Crypto Borrowing 101

DeFi challenges the norms of traditional lending that banks have enforced for generations. This guide delves into the basics of crypto borrowing and the opportunities it opens for lenders and borrowers alike. By leveraging your crypto assets, you can unlock capital without selling your digital holdings.

In this article, we dive deeper into what crypto borrowing is, how it is different from traditional borrowing, and where to get started with borrowing on Minterest.

What is crypto borrowing?

Crypto borrowing is a DeFi feature that allows investors to take loans using their crypto assets as collateral. Collateral means using your crypto holdings as a security against your loan. 

By being alternatives to traditional banks, decentralised platforms play the role of intermediaries in connecting borrowers with lenders directly. In crypto borrowing, transactions are governed by smart contracts. With their terms coded in, these self-executing contracts make every transaction transparent with all information recorded and easily verifiable on the blockchain. While such contracts don’t set the rules themselves, they enforce the predefined terms of borrowing and lending automatically.

Borrowers have access to a variety of loan options. Collateralised loans are the most common in the industry and require over-collateralisation to mitigate risk. This structure means you can borrow only a fraction of your collateral’s value. For those who prefer flexibility, crypto lines of credit offer more funds, with interest rates applied only to the amount you use. Another type, uncollateralised loans, depends on creditworthiness and trust, but they are rarely offered in crypto due to the high risks involved.

Benefits of crypto borrowing

Crypto borrowing offers numerous benefits and provides an efficient way to manage your finances. Here are the key advantages as opposed to TradFi loans:

  • Access to liquidity: Borrowers can get cash by taking out a loan against their crypto. It allows them to keep their assets and any potential future increase in their value.
  • Investment leverage: By using crypto as collateral, investors can access funds to diversify or increase their investment portfolio.
  • Hedge against volatility: Crypto borrowing can help reduce the risks that come with market value changes.
  • Efficiency and accessibility: The process avoids the credit checks and paperwork of traditional banking and offers a faster borrowing experience.
  • Competitive rates: The interest rates for crypto borrowing are often more profitable compared to traditional banks.

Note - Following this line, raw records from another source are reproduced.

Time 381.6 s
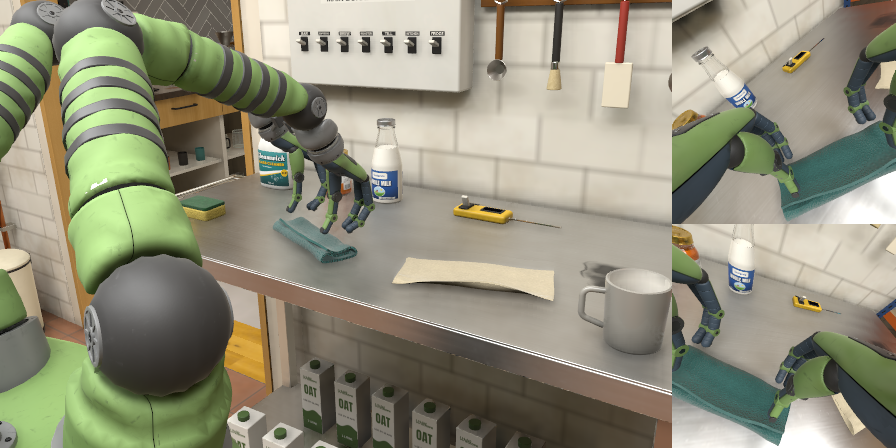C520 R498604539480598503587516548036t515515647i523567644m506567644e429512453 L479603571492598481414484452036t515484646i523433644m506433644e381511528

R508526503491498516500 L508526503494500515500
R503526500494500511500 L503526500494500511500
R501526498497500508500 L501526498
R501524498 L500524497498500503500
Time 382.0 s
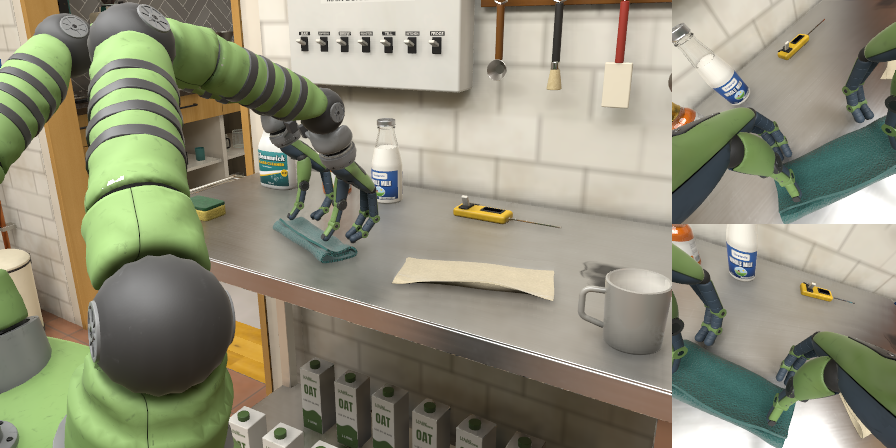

Crypto borrowing on Minterest

Minterest is the first decentralised lending protocol that returns 100% of fees to its users. As opposed to lending protocols like Aave, Compound, and others, the protocol design is deflationary and benefits both lenders and borrowers. It’s engineered to attract and reward long-term liquidity providers and holders. The platform gives back the value it earns to users and those holding $MINTY tokens.

Borrowing

Borrowing on Minterest is flexible. The amount that can be borrowed depends on the value of assets you have supplied as collateral and the available liquidity in the protocol. If there isn’t enough liquidity or if your health factor drops below its threshold, you won’t be able to borrow. You can check the liquidity and borrowing parameters for each market on the market details page of the app.

Interest rates and $MINTY rewards

On Minterest, the interest rate for borrowing is dynamic and it adjusts based on the demand for the asset you want to borrow. You can always see the current rate right on your dashboard.

When you borrow on Minterest, you’ll be paying interest on what you borrow, but you’ll also be earning $MINTY rewards based on how much you’ve borrowed. Both the interest rates and $MINTY rewards change often, and you can find all the latest details, like APR and any rate changes, on the market details page in the app

How to avoid liquidation

Keeping a good health factor well above “1” is key to avoid liquidation on Minterest. If it drops below “1” into the red zone, the protocol will use some of your collateral to pay off your loan. To prevent this, you can do two things: pay back a portion of your loan early, which is usually a preferable choice, or supply more collateral to improve your health factor. 

Minterest offers a variety of tools and features to help you keep track of your loan, lower the chance of your collateral being used, and ensure your borrowing experience is safe and stable.

How to get started

Getting started with Minterest borrowing is easy. To borrow an asset on Minterest, follow these steps:

  • 1. Begin by supplying an asset to the platform, which will be used as collateral for your loan.
  • 2. After supplying your asset, go to either the “Markets” or “Dashboard” page on Minterest.
  • 3. Enable collateral for all token markets you want to borrow against.

  • 4. Choose the “Borrow” button for the specific asset you wish to borrow.
  • 5. Decide on the amount you want to borrow.

  • 6. Finalise your borrowing decision by confirming the transaction.

  • 7. Interest payments will automatically commence once your borrow is registered, based on that asset’s current borrowing interest rate.

Conclusion

Crypto borrowing on Minterest opens a new chapter in DeFi. Minterest unlocks the highest sustainable yields and best borrowing terms as the only DeFi lending protocol returning 100% of fees to its users.